Par: Audrey Lebel, Médecin de Soins Palliatifs – Hôpital Saint Louis - APHP /
Publié le : 27 juin 2023
En tant que médecin de soins palliatifs, je suis confrontée à des patients qui se présentent à ma consultation en disant : « Docteur, je veux mourir ! ». Dans ces situations, je commence par analyser la situation médicale, évaluer l’espérance de vie du patient en face de moi, qui va souvent de quelques mois à quelques semaines, puis j’essaie enfin de comprendre ce qui sous-tend cette demande.
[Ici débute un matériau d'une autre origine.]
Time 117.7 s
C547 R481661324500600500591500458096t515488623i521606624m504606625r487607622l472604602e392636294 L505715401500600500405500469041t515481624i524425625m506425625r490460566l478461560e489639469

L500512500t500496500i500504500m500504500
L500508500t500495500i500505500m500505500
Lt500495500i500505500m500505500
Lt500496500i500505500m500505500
Les motifs sont multiples, mais le plus souvent médiée par des symptômes non soulagés.
Durant ces entretiens, on parle de la vie et de la mort en général, puis de leur vie et de leur mort. Cela permet de découvrir qui ils sont et de cerner leurs objectifs quotidiens, les relations avec leurs proches, et l’ensemble des choses qu’ils souhaitent faire avant leur décès. Nous évaluons ensemble comment améliorer leur qualité de vie en fonction de leurs objectifs et ce dont ils ont besoin pour les réaliser. L’aspect principal de ces échanges est de replacer les patients au centre de leur prise en charge, de leur faire dire ce qu’ils veulent au-delà de la maladie car, comme l’indique Georges Canguilhem, « La frontière entre le normal et le pathologique est […] imprécise pour des individus multiples considérés simultanément mais elle est précise pour un seul et même individu considéré successivement. »
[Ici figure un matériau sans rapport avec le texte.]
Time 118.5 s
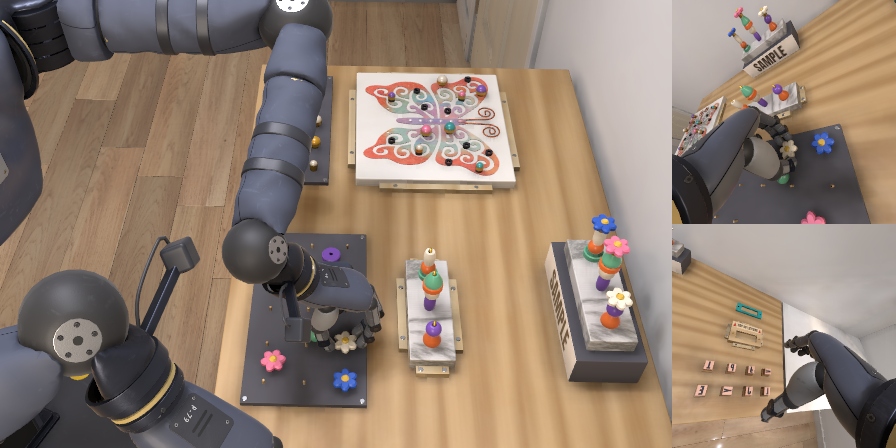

Dans la demande de mort exprimée par les patients que je rencontre, il y a la volonté de maitriser le lieu et le moment de leur décès. La peur de vivre des souffrances à l’approche de l’agonie, la peur de voir leurs proches les veiller. Même si mon expérience me fait dire que plus on s’approche du décès, plus l’être humain redouble d’énergie pour maintenir le dialogue avec ses proches, l’aide active à mourir semble nécessaire pour juguler l’angoisse de mort de tout un chacun.
L’aide active à mourir pourrait donc s’envisager chez un sujet ayant connaissance de sa maladie, de son pronostic, comme ultime acte d’autonomie décisionnelle : « Je sais que je vais mourir de ma maladie M, et je ne veux pas vivre les semaines/mois qui me restent à vivre. Je veux mourir ici et maintenant ».
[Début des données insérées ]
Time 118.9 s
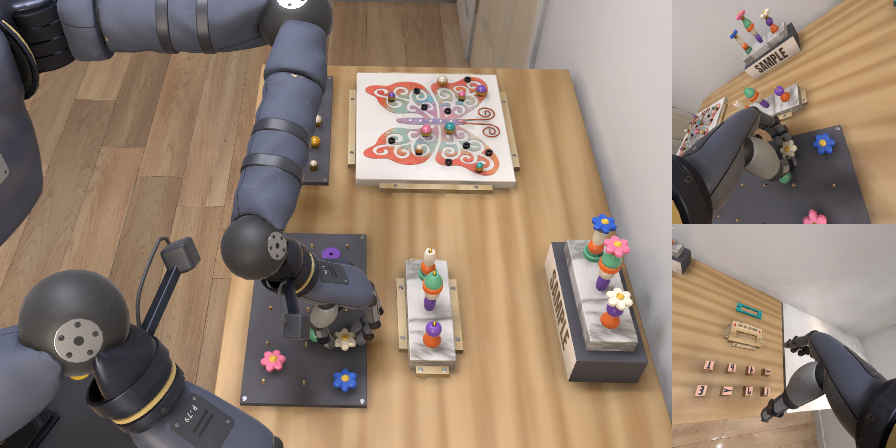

Le soignant doit-il/peut-il être impliqué dans cette décision ? Le médecin peut-il le proposer ? Dès lors qu’un sujet meurt, toute relation de soin disparait puisqu’il faut deux sujets pour définir cette relation. Lorsque le geste de prescrire ou d’administrer un produit létal apparait, la relation devient faussée dans le prisme futur de la disparition du sujet.
L’aide active à mourir, définie comme un geste autonome et non réalisé par un soignant, ne nie ni la relation de soin, ni la vocation du soignant. Soigner et traiter n’étant pas synonymes mais complémentaires. Le soignant soigne et propose afin que le patient décide et se traite.
Dans une relation de soins palliatifs non médiée par la prescription/administration d’un traitement létal mais dans laquelle le patient sait qu’il peut y avoir accès, une relation de soin thérapeutique peut s’instaurer.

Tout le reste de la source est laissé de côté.